With our ContentLinks add-on for Alfresco we already provide a semantic text enrichment tool. However, it is important for us to provide a semantic media analysis platform, that is able to not only annotate text but all multimedia content. This will enable our customers to access all their multimedia content in a standard way, and also make it available to their own customers and partners. Once, all the multimedia content is accessible via a standard model, we can provide cross media recommendations for content within their Alfresco repository.

With MICO we will be able to provide our clients with a semantic media analysis platform with capabilities to analyse “media in context” by selecting suitable analysis components that can work in sequence within a pipeline on the content, with each adding their bit of enrichment information to the final result.
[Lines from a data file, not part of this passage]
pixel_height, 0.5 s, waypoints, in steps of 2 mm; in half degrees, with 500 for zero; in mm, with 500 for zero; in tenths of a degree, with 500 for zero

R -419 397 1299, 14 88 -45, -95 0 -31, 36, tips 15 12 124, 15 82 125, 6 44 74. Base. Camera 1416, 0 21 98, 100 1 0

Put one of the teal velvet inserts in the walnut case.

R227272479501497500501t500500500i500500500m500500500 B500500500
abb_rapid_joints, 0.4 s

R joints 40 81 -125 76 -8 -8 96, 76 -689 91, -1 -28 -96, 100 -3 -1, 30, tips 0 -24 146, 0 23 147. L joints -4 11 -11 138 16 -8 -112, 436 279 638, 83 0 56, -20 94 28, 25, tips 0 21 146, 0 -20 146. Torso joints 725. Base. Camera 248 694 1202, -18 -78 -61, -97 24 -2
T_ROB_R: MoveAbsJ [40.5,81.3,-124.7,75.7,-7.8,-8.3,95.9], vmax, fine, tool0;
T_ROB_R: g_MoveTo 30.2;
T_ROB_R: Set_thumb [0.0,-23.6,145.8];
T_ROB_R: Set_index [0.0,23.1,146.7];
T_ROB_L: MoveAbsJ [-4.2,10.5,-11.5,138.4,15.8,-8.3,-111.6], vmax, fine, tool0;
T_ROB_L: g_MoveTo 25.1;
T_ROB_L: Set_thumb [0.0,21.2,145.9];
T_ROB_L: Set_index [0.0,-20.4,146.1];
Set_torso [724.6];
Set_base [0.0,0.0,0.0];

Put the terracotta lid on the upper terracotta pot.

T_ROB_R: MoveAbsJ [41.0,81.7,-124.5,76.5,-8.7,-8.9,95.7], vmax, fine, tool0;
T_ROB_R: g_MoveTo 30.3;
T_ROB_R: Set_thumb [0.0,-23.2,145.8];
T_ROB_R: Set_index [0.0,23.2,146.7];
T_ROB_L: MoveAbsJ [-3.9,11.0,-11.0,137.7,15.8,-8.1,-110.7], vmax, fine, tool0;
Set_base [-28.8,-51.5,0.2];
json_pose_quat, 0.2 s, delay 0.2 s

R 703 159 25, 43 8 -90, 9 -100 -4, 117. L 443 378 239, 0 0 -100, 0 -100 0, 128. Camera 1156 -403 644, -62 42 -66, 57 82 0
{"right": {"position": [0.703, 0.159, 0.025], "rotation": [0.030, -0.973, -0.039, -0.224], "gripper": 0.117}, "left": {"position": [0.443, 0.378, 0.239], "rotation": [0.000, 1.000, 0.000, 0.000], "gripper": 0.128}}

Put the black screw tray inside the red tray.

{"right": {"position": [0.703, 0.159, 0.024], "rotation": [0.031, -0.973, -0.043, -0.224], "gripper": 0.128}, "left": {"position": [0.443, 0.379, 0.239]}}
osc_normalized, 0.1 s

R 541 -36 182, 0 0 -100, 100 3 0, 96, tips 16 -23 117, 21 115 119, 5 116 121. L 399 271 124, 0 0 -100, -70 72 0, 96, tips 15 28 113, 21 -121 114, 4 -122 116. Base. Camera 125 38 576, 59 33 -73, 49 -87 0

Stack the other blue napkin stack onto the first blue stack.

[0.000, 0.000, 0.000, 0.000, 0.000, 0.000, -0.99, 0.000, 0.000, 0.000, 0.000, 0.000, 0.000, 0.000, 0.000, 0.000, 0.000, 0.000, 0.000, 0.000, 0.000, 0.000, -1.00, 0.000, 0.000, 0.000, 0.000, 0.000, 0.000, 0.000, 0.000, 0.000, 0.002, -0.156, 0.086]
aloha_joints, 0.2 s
Analysis components can be a “language detector” (identifying the language of text or an audio track), a “keyframe extractor” (identifying relevant images from a video), a “face detector” (identifying objects that could be faces), a “face recogniser” (assigning faces to a known person), an “entity linker” (assigning objects to concrete entities) or a “disambiguation component” (resolving possible alternatives be choosing the more likely given the context).

Alfresco Semantic Search

Content once, semantically enriched and mapped to linked data enables knowledge graph based search. The demo below showcases the Semantic Text search. With MICO, we will be able to include both audio or video content as well.

[vimeo 96101873 w=600 h=375]

It also enables multi-lingual search.

Alfresco Semantic Editorial Workflow

Alfresco, extendable platform makes the perfect enterprise digital platform for content publishers. Once, the multimedia content is semantically enriched users will be able to query the repository for all content on a topic or subject and not only find the best video or audio content, but will be shown the correct snippet within the video and audio content.

Alfresco’s content transformation services, will then be able to render this snippet as a stand alone clip for the author to select and embed. It will also be able to recommend other media content based on the topic or subject.

Zaizi are thrilled to be part of the MICO project and the possibilities it provides us in building intelligent content applications by integrating Alfresco and Drupal with a Semantic Media Analysis Platform.